Participants, on average, lost about 5.1% of their body weight if they took semaglutide and 2.2% of their body weight if they took liraglutide. Participants who took higher doses of their GLP-1 drug—1.7 milligrams (mg), 2.0 mg, or 2.4 mg of semaglutide, or 3 mg of liraglutide—had less weight compared to people taking low values.

The therapeutic effect was significant, too—for semaglutide in particular, people taking it for obesity lost 12.9% of their body weight, while those taking diabetes medications type 2 lose 5.9% of their body weight. Similarly, people on liraglutide lost about 5.6% of their body weight if they were treated for obesity, compared to 3.1% if they were treated for diabetes. type 2.

The researchers also found that participants were more successful if they had better access to their medication. People with insurance for 90 to 270 days lost 2.8% of their body weight, while people who had less than 90 days of insurance lost 1.8% Only about four in 10 participants continued to take their medication a year after starting it.

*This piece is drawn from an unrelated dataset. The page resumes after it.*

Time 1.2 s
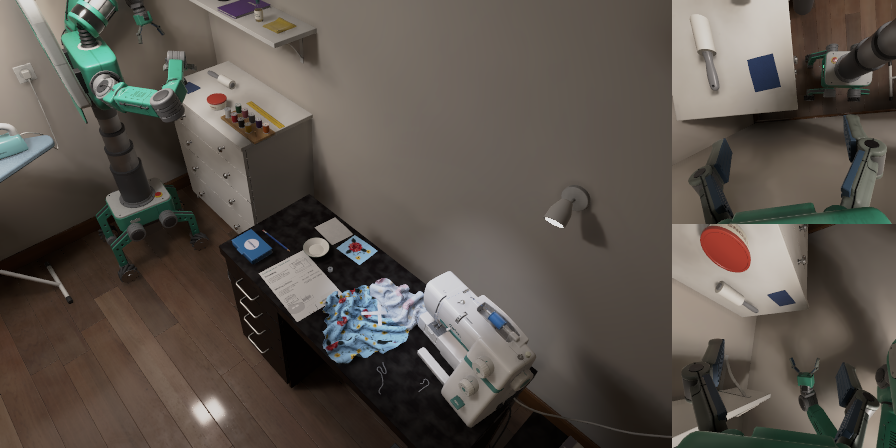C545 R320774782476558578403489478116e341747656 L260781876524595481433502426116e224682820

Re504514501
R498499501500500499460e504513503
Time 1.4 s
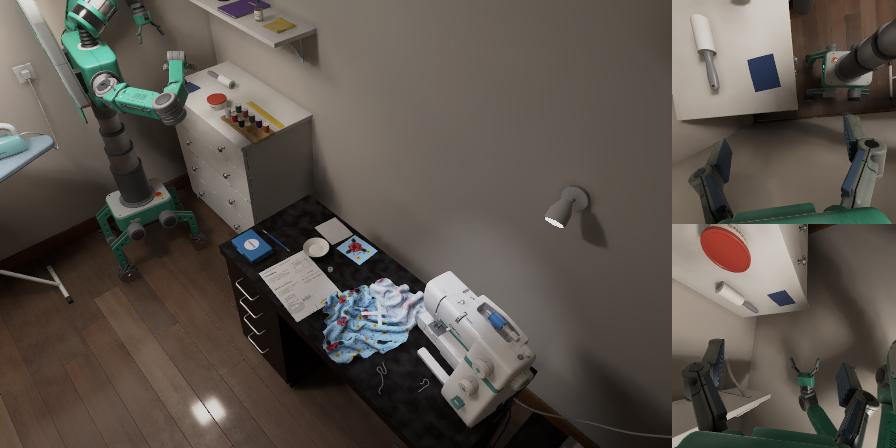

The team also looked closely at participants who lost 10% or more of their body weight—being women, taking semaglutide, taking drugs for obesity, having a high BMI , stability, and taking a higher dose were all associated with this more. significant weight loss.

The study was well done, Kushner said. However, the study had a small number of participants and involved only one health system, meaning the results may not be representative of the entire country. Tricia Rodriguez, PhD, MPH, senior working scientist at Truveta Research, said. Good health.

The results of this latest study are not surprising and are “very consistent with data from clinical trials,” Eduardo Grunvald, MD, medical director of the weight management program at UC San Diego Health, said. Good health.

Researchers have investigated why these different factors may affect weight loss while using the GLP-1 drug.

For example, in some trials of GLP-1 drugs, women fared better than men in terms of weight loss, Kushner noted. Some doctors believe that this is because women’s bodies can absorb more of the drug.

Some predictions are that “women may lose weight for hormonal reasons,” Grunvald said. “Some also have the idea that women feel more social pressure to be independent, so they may have more influence [for] drastic changes in life. ”

People with a higher BMI tend to lose weight, too—not the first time this has been seen in an experiment, Kushner noted. This may be because GLP-1 drugs “significantly reduce appetite,” he said, leading to a significant change in people who may have been eating a lot of calories before.

But the relationship between significant weight loss and other factors is more complicated than weight loss.

“Nobody knows exactly why people with diabetes lose more weight than people without it,” Grunvald said.

It’s possible that people with type 2 diabetes may take lower doses than people being treated for obesity, Kushner said. Being on diabetes medication can sometimes lead to weight gain, Gasoyan added, or people with this condition can have high insulin levels, altered microbiota, genetics, or another obstacle to weight loss.

“It’s been a headache for a long time,” Kushner said.

Some of these factors associated with weight loss over GLP-1 drugs – including starting BMI, gender, and treatment indications – are not necessarily within people’s control. However, taking more semaglutide than liraglutide, taking a higher dose, and taking the medication regularly can increase a person’s chance of losing more weight.

But if semagluide or liraglutide still doesn’t work for you, there are other things you can do.

Rodriguez published a study in July that found that tirzepatide can cause “significant weight loss” compared to semaglutide, so trying Mounjaro or Zepbound may lead to even better results.

But one of the most important things people can do if they want to see weight loss results is to take their GLP-1 drug regularly, Kushner said. Basically, that means that people should have adequate access to their medicine.

“One of the limitations of real-world research is that we don’t know why six out of 10 people don’t take their medications regularly,” Kushner said. Shortages and consequences can play a full role, along with higher costs and safety issues.